Il dibattito sull'onomadossia ( имяславие ) - Storia della Chiesa

La Chiesa Russa ha vissuto, in alcuni suoi momenti storici, una lotta fra partiti e forme spirituali molto diverse. Molto più divisa al suo interno rispetto ad altre chiese come quella Costantinopolitana, la Chiesa Russa manifestò fin dal principio una sua maggiore "europeità", con una sua cultura viva e florida, che ebbe le sue eresie dualistiche, o di stampo cataro, di particolare rilievo come i Chlysty una setta popolare che nacque nel XVII secolo, i cui membri  senza paura possiamo paragonare ai Flagellanti latini, poiché durante le loro riunioni si picchiavano per raggiungere uno stato di estasi. Questo tipo di diversità presuppone una maggiore apertura al dialogo anche interno e allo sviluppo di correnti di pensiero autonome. Il monachesimo in Russia svolse uno dei ruoli più attivi a livello spirituale e politico che in ogni altro paese, sia in Occidente che in Oriente. Già nella Rus' di Kiev ( secoli X-XIII ) i monasteri ebbero un ruolo chiave nella nascita morale del popolo, della civilizzazione del paese e nell'acculturazione della classe dominante. San Sergio di Radonez (1322-1392) portò in Russia la spiritualità del deserto, adattandola al suo paese, ed è indubbiamente uno dei grandi riformatori spirituali della Chiesa Russa, che diede grande impulso alla rinascita spirituale successiva al giogo mongolo e allo sviluppo della sinfonia dei poteri fra Cesare e Clero, con la benedizione del pio principe Demetrio Donskoj prima della battaglia di Kulikovo nel 1380.

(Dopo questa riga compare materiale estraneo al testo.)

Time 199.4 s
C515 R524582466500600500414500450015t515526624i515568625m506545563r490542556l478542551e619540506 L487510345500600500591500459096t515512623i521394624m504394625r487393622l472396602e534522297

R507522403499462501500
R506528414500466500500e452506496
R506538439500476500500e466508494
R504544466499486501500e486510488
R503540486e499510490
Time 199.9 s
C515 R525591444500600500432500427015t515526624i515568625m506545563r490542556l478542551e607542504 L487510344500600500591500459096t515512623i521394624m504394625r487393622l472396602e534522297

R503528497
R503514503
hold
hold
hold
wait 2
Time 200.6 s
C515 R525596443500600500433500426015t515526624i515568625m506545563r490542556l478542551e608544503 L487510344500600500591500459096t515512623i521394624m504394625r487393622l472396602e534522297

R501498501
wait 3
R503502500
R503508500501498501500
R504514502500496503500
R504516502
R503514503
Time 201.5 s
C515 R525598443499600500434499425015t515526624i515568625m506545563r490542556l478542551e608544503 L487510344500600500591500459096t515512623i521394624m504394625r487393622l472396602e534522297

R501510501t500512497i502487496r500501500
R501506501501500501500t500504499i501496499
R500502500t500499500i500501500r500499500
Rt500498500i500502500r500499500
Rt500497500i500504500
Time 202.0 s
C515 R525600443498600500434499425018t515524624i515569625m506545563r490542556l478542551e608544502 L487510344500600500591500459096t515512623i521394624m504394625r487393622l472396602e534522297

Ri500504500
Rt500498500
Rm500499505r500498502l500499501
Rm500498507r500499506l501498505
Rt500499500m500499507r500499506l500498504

Uno dei dibattiti più violenti della storia ecclesiastica russa avvenne fra Iosif di Volokolamsk e Nil Sorskij, entrambi santi, i quali avevano differenti visioni sulla via che il monachesimo russo doveva prendere. Iosif proponeva u na visione meno radicale del concetto di povertà monastica, proponendo una riforma limitata agli abusi, e permettendo ai monasteri russi di continuare a gestire l'economia fondiaria e le rendite, mentre la posizione di Nil era più forte e proponeva una sorta di povertà comunitaria. Il dibattito, fiorito già nel XV secolo, si protrasse per molti decenni anche dopo il Concilio moscovita del 1503 nel quale Iosif e Nil si fronteggiarono pubblicamente. Iosif di Volokolamsk aveva una visione più sociale del monachesimo ( simile per certi versi a quella che aveva avuto in Occidente per tutto il Medioevo) mentre Nil era un professore del Deserto. A livello formale, la società ecclesiastica prese Nil Sorskij a modello, ma l'opinione e la prassi Iosifiana si sono poi mantenute ben vive fino alla Rivoluzione comunista del 1917: sono ben noti a tutti i grandi sforzi del monachesimo russo nella civilizzazione dei popoli siberiani e l'uso che lo stato russo fece dei monasteri come vere e proprie scuole popolari. 
Questo brevissimo profilo storico sul monachesimo russo ci servirà adesso per affrontare una delle diatribe più profonde sorte nella storia recente della Chiesa Ortodossa Russa: la canonicità (validità) dell'onomadossia (culto del nome, in russo Имяславие), ossia della recita della preghiera del nome di Gesù.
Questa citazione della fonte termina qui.